キルラキル -KILL la KILL- 水鏡副会長の日常非日常 作:雅蓮
本能字学園生徒会長室最上階
「お遊びもそれくらいにしておけ水鏡」
昨日、蟇郡 苛を吹き飛ばした件で呼び出された水鏡。
「いやいや申し訳ないね」
ソファーに深々と腰掛け、足を組んだ状態で悪びれもなく謝る。
ピシリ! 二人の中間にあるティーカップに皹が入る。
「おやおや申し訳ありませんカップを交換いたします」
影で控えていた揃 三蔵が割ってはいる。
皹の入ったカップとこぼれた中身を吹きながら言葉をさえぎる。
「まぁいい以降気をつけろ」
興が削がれ、話を終了する。
「おk~じゃあね」
立ち上がり、扉を開ける。
去り際に・・・。
「またね、さつきちゃん」
にっこり笑いながら部屋を後にした。
「あいつは・・・」
「「「「「死ね!!!!!!副会長!!!!!」」」」」
数人の一つ星生徒が飛び掛る。
水鏡の上に山のようにのしかかる。
「「「「「これで副会長もひとたまりもない」」」」」
グラ・・・。
水鏡の上に圧し掛かった人の山が、わずかに持ち上がる。
「いやいやないない」
完全に持ち上げ、立ち上がる。
何故か一人も、ピクリとも動くことが出来ない。
飛び込む瞬間、一人一人緻密に関節を極められている。
「ほっ!」
そのまま、上に飛ばす。
空中に舞うひとつ星の生徒たち。
関節がはずれ、天井に激突し、重力に従い落ちる。
落下し地面に落ちるまでの数瞬に一人一人、順々に蹴り飛ばし壁にめり込ませていく。
「ふぅ今回は、貫通しなかったな俺も成長したもんだ」
服についた砂埃を落としながら、再び歩き始める。
本来授業中であるはずの廊下には、人っ子一人居ない状態である。
「しかし、陽動にしたって俺相手に少なすぎるな・・・。

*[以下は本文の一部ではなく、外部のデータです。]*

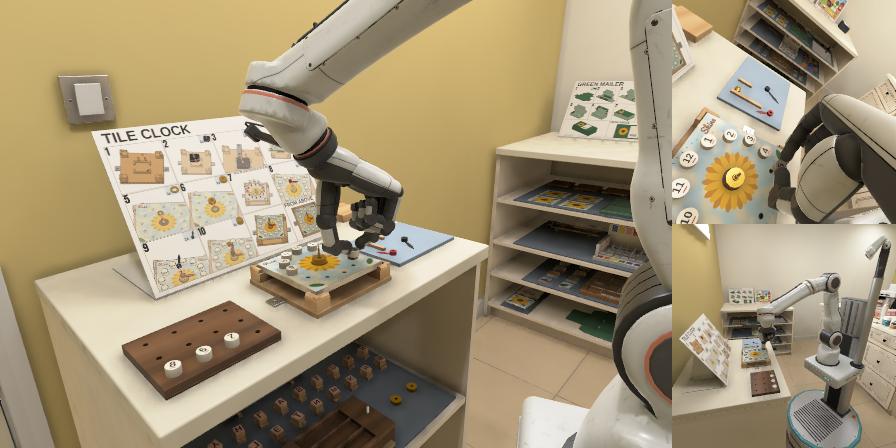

」
しばらく歩いて2年生教室があるのゾーンに差し掛かる。
すると目の前の2年甲組の前に風紀部の面々が勢ぞろいしている。
教室の扉の前では、授業中にもかかわらず蟇郡 苛が、扉を蹴破っている最中だった。
「いやいや、あの体格が変わるのって特殊能力なの?」
近くの風紀部の平部員に話しかける水鏡。
戸惑っている平部員を尻目に教室の中では蟇郡 苛が演説を行っていた。
しばらくすると、教室の中から催涙物質が含まれた煙と共に無星の生徒が飛び出してくる。
チラッと水鏡を見る事もなく、大事そうに一着の制服を抱えながら階段を駆け下りていった。
「またスパイか」
階段を駆け下りていった、スパイ生徒に対して蟇郡 苛は窓から飛び降りって追いかけていた。
「フムフム面白そうだ。」
高みの見物を決め込んだ水鏡は、窓から飛び出し窓枠を足場に上をめざして、高所を目指す。
頂上にたどり着く頃には、ほとんど決着がついていた。
一つ星極制服を纏った、スパイ生徒が三つ星極制服を纏った蟇郡 苛にボコボコにされていた。
しばらくして、スパイ生徒に盗まれていた制服を回収した蟇郡 苛が本能字学園の絶対的なルールについて説明した後、鬼龍院 皐月がさらに演説に花を添えた。
すべての生徒が鬼龍院 皐月を見る中、隣に立っている水鏡 冥だけがその驚異的な視力で本能町の入り口に立っている一人の少女に向いていた。
「本当に面白いやつが来た」
その声を、隣に立っていた鬼龍院 皐だけが聞いていた。